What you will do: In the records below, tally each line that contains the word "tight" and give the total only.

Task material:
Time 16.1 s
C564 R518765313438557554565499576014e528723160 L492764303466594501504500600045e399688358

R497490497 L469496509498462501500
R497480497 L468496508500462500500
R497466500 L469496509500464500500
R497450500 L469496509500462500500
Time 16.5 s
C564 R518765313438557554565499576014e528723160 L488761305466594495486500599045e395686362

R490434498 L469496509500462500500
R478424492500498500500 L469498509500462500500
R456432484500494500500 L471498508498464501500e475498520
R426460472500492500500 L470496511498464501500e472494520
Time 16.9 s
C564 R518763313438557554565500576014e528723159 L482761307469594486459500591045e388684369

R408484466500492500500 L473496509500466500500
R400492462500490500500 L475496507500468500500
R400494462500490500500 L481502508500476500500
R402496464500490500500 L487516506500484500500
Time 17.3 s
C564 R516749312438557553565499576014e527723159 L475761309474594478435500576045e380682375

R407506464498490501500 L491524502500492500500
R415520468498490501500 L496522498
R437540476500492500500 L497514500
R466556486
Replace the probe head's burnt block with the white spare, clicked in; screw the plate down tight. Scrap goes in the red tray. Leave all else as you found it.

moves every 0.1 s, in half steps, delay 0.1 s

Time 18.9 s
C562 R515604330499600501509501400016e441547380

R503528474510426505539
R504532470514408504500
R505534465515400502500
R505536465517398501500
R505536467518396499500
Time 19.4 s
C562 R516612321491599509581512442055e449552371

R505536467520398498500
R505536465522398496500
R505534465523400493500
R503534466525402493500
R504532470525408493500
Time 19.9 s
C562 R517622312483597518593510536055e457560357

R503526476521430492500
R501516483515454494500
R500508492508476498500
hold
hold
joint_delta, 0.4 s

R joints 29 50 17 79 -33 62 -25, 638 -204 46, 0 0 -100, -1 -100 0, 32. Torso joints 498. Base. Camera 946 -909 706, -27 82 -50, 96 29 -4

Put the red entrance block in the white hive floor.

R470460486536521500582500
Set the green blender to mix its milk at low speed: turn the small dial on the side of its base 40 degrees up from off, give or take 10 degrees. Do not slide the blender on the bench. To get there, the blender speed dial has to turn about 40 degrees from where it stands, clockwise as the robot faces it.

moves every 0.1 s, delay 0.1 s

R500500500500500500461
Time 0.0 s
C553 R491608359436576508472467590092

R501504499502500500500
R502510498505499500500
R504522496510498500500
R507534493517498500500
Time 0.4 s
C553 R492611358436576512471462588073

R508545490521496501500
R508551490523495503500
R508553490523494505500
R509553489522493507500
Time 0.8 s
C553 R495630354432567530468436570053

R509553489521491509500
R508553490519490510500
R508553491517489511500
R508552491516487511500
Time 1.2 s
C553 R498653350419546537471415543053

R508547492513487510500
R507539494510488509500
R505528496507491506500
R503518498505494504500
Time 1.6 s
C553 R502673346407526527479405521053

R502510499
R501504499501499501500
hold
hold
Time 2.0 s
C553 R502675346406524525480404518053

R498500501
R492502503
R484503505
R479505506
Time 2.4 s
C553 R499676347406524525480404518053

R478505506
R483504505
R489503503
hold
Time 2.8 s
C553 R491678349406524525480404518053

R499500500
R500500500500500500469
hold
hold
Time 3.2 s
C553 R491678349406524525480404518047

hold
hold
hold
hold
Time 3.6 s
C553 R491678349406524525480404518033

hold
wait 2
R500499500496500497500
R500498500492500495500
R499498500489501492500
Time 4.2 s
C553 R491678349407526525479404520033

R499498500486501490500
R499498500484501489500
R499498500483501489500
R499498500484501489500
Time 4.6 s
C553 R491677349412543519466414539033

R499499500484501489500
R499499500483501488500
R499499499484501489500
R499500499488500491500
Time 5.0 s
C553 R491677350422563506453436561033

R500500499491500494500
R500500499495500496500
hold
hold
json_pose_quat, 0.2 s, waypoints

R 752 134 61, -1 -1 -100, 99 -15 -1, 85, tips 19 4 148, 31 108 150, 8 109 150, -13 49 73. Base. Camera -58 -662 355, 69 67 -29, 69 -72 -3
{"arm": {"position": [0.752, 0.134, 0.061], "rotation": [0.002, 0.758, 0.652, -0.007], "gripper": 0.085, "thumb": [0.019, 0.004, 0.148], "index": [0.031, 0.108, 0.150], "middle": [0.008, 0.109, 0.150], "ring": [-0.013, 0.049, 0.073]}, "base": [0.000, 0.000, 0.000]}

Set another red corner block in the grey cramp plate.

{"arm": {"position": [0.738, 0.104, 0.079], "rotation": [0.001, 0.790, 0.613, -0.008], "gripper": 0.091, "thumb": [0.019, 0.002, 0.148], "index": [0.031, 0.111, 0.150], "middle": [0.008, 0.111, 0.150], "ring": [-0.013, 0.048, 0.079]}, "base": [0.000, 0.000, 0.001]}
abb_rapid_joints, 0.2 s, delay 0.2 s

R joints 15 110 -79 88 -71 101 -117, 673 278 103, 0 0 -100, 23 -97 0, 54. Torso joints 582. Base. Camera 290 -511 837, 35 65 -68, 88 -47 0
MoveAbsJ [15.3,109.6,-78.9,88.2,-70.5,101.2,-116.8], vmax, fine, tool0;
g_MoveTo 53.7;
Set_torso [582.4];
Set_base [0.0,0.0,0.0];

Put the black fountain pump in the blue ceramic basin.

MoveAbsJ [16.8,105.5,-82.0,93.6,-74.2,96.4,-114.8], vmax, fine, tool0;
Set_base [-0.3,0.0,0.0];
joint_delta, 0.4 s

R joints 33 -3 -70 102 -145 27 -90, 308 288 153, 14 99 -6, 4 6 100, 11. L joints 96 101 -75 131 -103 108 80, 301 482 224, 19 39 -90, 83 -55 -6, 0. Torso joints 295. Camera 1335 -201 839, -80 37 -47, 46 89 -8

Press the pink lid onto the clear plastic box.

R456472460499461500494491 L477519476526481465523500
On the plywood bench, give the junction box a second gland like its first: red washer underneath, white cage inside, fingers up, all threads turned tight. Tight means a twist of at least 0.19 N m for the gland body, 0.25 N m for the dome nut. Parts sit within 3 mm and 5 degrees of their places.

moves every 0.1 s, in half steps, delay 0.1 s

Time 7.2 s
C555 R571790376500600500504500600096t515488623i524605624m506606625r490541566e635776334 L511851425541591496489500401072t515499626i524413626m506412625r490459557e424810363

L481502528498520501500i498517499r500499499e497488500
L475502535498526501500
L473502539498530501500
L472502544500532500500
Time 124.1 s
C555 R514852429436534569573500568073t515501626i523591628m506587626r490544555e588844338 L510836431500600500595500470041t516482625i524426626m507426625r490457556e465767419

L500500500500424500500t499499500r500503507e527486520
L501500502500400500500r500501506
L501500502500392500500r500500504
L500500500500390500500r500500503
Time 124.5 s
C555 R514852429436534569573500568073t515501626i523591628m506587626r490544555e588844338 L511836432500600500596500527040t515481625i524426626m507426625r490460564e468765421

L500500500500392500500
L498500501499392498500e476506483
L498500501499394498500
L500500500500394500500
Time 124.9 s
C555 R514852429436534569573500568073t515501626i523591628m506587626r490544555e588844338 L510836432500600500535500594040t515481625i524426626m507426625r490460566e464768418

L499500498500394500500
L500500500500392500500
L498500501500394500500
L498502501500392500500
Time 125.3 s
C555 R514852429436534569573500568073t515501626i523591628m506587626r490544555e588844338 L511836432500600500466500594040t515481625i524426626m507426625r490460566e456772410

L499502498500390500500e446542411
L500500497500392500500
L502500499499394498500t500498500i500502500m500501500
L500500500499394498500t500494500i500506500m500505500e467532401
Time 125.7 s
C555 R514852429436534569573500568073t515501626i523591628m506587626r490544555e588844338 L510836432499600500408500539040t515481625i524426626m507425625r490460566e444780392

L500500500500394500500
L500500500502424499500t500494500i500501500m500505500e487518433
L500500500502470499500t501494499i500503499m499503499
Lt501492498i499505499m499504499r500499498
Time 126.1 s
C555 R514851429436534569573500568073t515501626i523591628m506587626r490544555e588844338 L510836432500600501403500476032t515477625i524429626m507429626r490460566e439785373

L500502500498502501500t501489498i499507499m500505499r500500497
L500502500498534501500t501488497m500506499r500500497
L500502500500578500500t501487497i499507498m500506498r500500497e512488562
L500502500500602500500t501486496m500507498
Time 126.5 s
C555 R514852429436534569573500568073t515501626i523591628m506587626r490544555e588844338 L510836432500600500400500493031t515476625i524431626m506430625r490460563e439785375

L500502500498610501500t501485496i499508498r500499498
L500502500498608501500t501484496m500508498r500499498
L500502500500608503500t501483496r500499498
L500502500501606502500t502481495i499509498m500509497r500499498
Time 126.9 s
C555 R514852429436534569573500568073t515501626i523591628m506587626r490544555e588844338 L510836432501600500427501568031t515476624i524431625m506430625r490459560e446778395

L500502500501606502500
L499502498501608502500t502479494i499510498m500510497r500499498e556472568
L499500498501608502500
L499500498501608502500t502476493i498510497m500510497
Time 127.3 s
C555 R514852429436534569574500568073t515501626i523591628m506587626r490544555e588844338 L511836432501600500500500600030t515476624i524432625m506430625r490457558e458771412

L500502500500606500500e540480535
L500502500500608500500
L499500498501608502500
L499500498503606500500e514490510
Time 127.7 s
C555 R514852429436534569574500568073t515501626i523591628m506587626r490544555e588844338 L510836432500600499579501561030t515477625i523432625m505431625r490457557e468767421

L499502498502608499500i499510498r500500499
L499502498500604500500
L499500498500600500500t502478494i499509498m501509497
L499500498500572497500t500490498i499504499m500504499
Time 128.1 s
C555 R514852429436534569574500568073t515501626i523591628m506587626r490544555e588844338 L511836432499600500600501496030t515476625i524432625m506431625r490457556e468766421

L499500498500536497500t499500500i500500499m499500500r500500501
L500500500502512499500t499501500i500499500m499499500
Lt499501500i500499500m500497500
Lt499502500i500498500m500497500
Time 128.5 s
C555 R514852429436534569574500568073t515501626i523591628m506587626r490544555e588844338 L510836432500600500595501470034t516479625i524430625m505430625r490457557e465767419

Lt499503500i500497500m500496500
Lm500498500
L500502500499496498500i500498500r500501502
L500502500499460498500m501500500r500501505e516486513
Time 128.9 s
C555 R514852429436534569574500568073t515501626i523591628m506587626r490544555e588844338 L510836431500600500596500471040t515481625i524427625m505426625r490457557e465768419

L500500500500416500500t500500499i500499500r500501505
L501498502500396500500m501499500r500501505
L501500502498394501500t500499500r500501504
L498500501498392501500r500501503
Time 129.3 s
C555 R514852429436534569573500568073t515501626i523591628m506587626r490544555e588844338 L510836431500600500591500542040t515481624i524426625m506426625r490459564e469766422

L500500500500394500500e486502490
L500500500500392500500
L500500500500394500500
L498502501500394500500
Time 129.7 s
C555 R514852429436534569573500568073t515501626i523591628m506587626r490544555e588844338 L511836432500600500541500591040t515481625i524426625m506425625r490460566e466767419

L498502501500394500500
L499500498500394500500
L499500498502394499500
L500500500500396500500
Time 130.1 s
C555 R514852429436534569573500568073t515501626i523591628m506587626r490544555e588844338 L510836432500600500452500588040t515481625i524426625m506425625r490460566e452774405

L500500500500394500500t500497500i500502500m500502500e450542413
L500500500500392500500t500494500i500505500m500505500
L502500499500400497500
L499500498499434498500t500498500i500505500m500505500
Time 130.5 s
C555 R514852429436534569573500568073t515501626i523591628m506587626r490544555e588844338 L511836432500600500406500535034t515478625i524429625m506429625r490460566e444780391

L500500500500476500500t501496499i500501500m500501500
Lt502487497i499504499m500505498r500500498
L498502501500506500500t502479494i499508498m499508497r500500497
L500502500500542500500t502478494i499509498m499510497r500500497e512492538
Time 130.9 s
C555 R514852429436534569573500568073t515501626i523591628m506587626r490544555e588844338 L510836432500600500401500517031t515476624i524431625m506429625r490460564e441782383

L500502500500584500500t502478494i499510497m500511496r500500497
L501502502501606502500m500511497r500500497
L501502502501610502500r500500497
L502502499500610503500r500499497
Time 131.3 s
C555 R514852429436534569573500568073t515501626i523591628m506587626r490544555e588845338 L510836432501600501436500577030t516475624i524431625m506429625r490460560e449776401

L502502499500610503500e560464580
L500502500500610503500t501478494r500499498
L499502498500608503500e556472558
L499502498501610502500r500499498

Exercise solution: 2